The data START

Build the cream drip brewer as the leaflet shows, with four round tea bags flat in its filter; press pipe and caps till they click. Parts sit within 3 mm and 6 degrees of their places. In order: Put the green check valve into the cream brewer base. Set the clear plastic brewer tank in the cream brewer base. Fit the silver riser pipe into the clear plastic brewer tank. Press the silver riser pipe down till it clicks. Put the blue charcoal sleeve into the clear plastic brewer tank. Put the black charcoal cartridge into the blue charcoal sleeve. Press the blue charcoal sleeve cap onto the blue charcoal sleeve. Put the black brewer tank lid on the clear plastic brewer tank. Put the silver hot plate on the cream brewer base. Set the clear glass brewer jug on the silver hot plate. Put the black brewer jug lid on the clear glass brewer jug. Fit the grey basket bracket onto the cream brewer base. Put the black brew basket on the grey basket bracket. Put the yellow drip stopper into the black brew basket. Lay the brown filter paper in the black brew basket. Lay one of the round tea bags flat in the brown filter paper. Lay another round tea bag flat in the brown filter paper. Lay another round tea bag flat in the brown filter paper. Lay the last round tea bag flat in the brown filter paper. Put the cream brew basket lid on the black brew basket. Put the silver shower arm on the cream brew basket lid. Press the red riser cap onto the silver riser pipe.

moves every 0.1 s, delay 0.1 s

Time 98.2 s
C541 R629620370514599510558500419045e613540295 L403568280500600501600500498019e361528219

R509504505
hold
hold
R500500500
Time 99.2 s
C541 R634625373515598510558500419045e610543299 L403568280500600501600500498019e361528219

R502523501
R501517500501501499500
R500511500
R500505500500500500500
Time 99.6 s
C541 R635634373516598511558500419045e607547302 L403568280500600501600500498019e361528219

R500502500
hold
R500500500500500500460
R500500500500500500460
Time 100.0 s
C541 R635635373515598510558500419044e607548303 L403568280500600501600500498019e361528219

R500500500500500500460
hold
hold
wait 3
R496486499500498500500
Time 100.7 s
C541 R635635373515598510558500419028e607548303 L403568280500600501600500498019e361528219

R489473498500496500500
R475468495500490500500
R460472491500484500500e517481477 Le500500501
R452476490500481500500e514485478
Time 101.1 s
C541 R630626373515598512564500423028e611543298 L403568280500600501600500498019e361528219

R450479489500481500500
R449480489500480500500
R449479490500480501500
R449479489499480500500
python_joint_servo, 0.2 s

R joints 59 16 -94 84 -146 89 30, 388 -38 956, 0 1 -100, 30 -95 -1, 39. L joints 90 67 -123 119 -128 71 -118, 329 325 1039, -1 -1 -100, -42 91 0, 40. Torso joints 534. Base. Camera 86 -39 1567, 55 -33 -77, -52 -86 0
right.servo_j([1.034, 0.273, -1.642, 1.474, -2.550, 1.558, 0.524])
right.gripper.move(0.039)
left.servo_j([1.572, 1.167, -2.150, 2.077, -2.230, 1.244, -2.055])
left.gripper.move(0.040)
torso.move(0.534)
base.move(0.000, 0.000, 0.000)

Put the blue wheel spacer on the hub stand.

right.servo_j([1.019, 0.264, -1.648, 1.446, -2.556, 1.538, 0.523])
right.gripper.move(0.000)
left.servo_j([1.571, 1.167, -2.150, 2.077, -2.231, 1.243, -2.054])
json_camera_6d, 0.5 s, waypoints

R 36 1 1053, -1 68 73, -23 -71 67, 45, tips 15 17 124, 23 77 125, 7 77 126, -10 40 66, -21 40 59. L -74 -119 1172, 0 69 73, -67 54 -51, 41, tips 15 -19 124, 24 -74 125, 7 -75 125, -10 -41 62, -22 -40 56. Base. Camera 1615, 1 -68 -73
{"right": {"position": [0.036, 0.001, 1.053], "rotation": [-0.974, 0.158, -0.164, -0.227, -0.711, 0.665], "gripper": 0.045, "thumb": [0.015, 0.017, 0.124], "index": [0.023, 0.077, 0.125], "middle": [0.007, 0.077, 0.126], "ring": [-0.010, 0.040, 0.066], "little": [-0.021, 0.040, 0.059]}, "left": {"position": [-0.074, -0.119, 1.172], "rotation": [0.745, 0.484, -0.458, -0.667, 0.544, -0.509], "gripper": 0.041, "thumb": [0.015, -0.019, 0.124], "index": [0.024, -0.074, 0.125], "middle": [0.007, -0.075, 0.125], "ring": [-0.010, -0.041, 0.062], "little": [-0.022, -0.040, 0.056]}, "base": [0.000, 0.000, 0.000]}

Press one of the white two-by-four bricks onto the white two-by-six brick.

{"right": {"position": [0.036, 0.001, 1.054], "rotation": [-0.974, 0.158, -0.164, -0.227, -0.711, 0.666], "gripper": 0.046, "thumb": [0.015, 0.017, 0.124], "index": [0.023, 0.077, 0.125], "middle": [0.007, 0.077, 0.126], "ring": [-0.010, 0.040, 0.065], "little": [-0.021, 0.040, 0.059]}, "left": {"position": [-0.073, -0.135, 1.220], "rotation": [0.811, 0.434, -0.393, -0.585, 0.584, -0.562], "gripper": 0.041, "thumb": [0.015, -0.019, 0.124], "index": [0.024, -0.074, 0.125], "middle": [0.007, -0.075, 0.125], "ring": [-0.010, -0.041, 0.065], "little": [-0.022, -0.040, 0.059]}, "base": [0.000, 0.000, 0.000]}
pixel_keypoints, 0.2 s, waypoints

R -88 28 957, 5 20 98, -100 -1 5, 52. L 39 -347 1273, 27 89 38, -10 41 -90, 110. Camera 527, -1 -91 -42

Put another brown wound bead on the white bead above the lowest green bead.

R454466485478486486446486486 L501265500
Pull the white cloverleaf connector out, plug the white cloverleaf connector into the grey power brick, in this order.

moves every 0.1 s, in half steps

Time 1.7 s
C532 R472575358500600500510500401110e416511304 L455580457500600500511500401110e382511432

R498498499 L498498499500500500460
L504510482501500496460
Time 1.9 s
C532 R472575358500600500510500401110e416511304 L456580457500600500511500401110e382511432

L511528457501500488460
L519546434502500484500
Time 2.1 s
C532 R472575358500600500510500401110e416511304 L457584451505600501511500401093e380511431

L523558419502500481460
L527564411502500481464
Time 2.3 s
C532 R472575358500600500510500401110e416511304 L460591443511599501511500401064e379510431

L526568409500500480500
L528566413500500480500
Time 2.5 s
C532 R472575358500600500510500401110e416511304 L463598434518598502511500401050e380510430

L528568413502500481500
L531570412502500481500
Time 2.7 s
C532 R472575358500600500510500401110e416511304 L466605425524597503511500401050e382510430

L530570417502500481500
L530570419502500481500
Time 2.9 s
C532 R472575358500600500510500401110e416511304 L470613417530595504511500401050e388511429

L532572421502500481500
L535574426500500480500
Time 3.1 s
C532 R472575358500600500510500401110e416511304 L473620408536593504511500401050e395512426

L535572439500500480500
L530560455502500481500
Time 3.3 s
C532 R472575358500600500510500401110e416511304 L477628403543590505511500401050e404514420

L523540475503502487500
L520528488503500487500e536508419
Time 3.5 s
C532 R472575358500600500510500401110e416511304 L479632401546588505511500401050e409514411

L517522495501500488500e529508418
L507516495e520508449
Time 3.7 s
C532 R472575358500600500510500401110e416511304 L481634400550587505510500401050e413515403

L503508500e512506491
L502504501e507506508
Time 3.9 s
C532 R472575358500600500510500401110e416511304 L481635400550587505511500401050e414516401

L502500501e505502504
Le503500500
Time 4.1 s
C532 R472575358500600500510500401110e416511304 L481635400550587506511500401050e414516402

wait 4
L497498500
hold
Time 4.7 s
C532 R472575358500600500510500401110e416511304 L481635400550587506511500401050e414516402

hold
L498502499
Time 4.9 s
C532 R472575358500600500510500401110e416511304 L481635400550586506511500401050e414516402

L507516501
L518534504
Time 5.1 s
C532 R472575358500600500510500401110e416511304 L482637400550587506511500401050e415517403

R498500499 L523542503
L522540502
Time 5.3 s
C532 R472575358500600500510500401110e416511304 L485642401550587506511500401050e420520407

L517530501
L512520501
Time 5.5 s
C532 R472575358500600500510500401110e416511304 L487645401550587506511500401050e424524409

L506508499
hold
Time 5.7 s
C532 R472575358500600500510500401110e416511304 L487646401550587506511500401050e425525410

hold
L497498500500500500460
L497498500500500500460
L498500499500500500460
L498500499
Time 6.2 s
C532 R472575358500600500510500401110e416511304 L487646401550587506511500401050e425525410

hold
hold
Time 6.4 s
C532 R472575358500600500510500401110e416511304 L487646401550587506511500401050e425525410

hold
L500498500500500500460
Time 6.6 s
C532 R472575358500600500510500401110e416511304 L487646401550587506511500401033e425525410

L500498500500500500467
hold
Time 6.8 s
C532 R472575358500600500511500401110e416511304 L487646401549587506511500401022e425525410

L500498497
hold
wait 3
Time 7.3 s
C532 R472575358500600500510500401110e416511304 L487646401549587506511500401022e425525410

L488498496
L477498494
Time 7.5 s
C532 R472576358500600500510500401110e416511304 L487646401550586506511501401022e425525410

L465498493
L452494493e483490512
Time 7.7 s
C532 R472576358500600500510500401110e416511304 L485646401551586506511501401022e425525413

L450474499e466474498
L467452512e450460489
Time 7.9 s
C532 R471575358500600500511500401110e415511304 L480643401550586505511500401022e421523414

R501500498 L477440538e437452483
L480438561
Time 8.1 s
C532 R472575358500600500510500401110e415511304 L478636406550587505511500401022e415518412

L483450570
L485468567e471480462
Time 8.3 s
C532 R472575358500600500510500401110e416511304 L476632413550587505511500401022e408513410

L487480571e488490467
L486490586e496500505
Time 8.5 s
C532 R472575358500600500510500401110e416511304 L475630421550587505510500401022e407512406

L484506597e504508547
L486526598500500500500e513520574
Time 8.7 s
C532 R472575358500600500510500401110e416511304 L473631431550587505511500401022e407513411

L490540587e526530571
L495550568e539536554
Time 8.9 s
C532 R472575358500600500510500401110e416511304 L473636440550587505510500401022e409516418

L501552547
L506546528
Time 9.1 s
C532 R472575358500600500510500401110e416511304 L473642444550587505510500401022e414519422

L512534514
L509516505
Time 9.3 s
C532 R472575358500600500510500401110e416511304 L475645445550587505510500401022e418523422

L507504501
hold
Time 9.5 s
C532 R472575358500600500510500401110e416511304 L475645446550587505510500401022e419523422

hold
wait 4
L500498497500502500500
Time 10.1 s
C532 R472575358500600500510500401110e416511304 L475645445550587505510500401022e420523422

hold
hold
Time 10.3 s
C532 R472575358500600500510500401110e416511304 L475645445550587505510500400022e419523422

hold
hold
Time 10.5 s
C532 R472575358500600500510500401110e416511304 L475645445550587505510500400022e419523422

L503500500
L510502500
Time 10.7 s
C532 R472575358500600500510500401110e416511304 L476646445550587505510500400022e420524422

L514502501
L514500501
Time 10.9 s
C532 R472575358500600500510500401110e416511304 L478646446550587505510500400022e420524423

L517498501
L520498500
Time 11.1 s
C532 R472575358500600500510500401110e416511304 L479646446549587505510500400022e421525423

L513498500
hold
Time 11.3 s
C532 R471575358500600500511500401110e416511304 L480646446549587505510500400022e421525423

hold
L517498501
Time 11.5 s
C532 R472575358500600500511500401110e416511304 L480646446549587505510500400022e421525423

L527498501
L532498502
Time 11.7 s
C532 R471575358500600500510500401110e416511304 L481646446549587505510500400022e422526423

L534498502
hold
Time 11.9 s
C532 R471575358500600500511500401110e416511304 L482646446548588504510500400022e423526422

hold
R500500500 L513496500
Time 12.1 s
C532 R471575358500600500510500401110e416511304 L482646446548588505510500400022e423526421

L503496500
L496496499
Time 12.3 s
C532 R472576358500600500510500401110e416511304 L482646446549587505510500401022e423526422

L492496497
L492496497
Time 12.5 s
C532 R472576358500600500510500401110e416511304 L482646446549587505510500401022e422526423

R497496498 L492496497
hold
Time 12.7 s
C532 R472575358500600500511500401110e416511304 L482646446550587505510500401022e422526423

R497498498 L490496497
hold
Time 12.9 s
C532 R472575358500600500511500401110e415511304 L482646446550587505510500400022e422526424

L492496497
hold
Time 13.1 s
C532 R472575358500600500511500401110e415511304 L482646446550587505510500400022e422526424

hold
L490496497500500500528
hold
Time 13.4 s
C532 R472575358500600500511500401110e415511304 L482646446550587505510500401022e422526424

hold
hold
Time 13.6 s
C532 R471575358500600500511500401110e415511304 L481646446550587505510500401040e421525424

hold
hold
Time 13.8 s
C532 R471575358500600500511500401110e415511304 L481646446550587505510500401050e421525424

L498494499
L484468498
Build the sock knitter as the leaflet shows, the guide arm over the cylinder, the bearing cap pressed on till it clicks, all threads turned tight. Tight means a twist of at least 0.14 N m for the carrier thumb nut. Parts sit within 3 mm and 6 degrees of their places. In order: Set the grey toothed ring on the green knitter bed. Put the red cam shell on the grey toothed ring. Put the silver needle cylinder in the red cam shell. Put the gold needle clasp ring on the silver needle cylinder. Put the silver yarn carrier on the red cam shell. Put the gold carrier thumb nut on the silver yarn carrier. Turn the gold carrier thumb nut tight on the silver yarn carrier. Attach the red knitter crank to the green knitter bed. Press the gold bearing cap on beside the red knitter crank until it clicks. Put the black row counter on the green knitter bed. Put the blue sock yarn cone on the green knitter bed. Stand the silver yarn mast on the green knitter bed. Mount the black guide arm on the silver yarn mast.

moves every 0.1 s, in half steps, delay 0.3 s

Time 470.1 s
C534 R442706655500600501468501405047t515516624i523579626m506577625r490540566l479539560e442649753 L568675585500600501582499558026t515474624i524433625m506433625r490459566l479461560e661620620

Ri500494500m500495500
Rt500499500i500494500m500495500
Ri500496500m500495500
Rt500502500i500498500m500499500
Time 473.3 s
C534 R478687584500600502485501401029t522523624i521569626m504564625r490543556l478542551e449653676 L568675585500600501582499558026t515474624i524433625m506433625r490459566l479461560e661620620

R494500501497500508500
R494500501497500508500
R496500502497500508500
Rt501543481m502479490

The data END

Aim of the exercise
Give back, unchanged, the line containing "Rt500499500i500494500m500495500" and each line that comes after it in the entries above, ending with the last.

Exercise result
Rt500499500i500494500m500495500
Ri500496500m500495500
Rt500502500i500498500m500499500
Time 473.3 s
C534 R478687584500600502485501401029t522523624i521569626m504564625r490543556l478542551e449653676 L568675585500600501582499558026t515474624i524433625m506433625r490459566l479461560e661620620

R494500501497500508500
R494500501497500508500
R496500502497500508500
Rt501543481m502479490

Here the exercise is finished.